V.D. : Au cours de la dernière décennie, comme je l’ai déjà dit, l’évolution du secteur du camping a été lente, principalement parce que les décideurs ne connaissent pas le produit et ne sont pas des utilisateurs de ce type de services. L’Association des campings de Serbie a investi des ressources importantes pour sensibiliser le public et les décideurs au secteur du camping et aux possibilités qu’offrent les ressources naturelles de la Serbie pour le développement de cette industrie touristique. Le début de la pandémie de Covid-19 a été un véritable boom pour le camping et un grand nombre de personnes en Serbie ont décidé pour la première fois de passer leurs vacances dans un camping, en logeant dans une tente, une caravane ou un autre type d’hébergement (bungalows, cabanes, mobile homes). C’était un excellent indicateur du chemin qu’il est réellement possible de parcourir et de ce qui est nécessaire pour que ce secteur se développe mieux et plus rapidement. Mes efforts personnels ont été orientés vers la gestion de ce secteur afin d’éviter la dévastation des ressources naturelles et de permettre le développement d’un produit authentique et, par nature, exclusif et proche des personnes qui recherchent de plus en plus une évasion de l’environnement urbain et un espace où il est possible de profiter de la nature. J’ai fait de mon mieux pour rapprocher le tourisme de camping du tourisme rural, qui s’est développé en Serbie et qui offre de nombreuses opportunités à plusieurs niveaux. Le développement du tourisme de camping aurait pu être plus sérieux, mais de nombreuses circonstances mondiales ont empêché son développement. Les décideurs doivent être sensibilisés au potentiel de développement du tourisme en camping. Avec des infrastructures adéquates et une législation simple, ce secteur peut attirer à l’avenir des entrepreneurs sérieux et sûrs d’eux.
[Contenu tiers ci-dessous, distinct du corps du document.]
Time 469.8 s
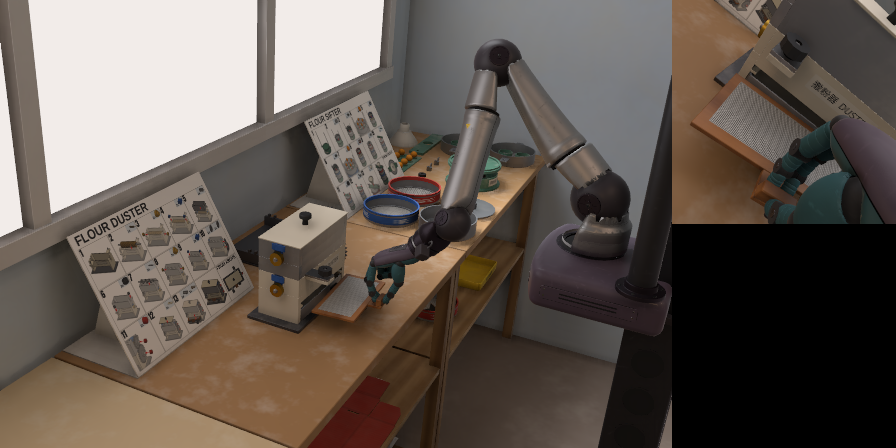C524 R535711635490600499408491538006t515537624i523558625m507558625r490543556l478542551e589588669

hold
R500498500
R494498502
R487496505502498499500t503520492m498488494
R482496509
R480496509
A.L. : Enfin, comment voyez-vous l’avenir du secteur en Serbie ?

V.D. : En tant que responsable de CAS depuis 2005, je pense que l’avenir de ce secteur est prometteur, porté par la tendance mondiale aux loisirs de plein air. Le glamping, en particulier, offre un grand potentiel pour la Serbie. Il permet une approche responsable et durable de la nature, et offre un niveau de confort plus élevé à ceux qui recherchent une expérience immersive dans la nature. La croissance du tourisme de camping en Serbie dépendra de la sensibilisation à son potentiel en tant que forme d’hébergement pour les voyageurs nationaux et étrangers. Je suis optimiste quant à l’avenir et je pense que le secteur est prêt à se développer. Nous avons déjà fait des progrès dans l’éducation du public et la sensibilisation aux possibilités offertes par le camping. Il est maintenant temps de se concentrer sur la construction de nouveaux campings respectueux de l’environnement, sur le modèle de ce qui se fait de mieux dans les pays de l’UE, qui sont intégrés à la nature, construits en harmonie avec elle et utilisent des solutions durables et naturelles.